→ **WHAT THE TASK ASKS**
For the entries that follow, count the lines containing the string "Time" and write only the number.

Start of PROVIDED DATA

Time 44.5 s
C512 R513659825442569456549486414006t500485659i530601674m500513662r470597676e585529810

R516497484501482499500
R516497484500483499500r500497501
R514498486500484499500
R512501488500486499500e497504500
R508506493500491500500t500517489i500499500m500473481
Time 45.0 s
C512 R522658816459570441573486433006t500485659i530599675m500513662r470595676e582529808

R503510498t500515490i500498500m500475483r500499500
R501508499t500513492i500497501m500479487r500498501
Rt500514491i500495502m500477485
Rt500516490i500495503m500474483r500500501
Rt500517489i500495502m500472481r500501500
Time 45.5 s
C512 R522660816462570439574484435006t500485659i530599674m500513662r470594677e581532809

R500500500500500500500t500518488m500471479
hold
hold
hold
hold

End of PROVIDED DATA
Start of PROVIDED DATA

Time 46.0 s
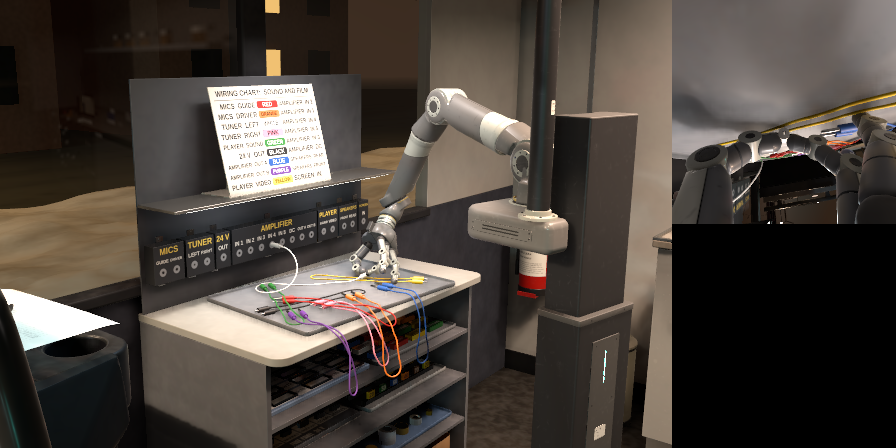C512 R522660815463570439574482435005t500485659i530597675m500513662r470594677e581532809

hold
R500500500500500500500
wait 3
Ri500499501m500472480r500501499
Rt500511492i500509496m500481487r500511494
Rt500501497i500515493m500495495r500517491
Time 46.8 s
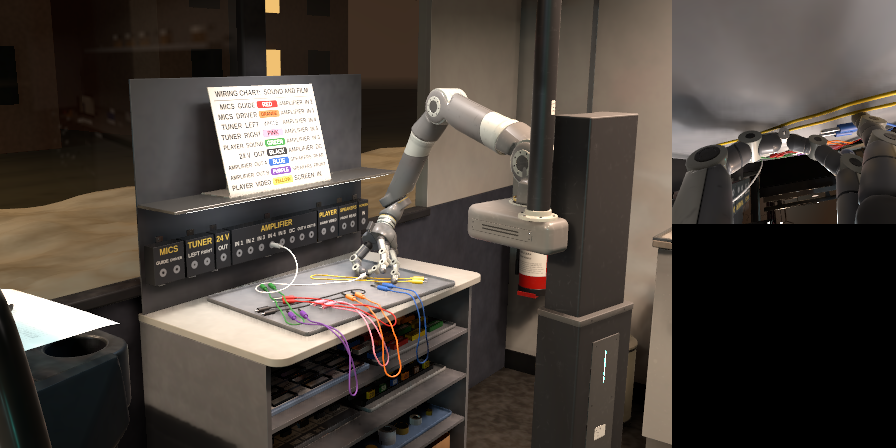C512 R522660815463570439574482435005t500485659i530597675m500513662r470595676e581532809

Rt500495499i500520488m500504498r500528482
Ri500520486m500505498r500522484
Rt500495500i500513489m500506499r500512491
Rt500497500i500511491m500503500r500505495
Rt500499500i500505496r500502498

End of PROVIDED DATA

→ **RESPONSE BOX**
5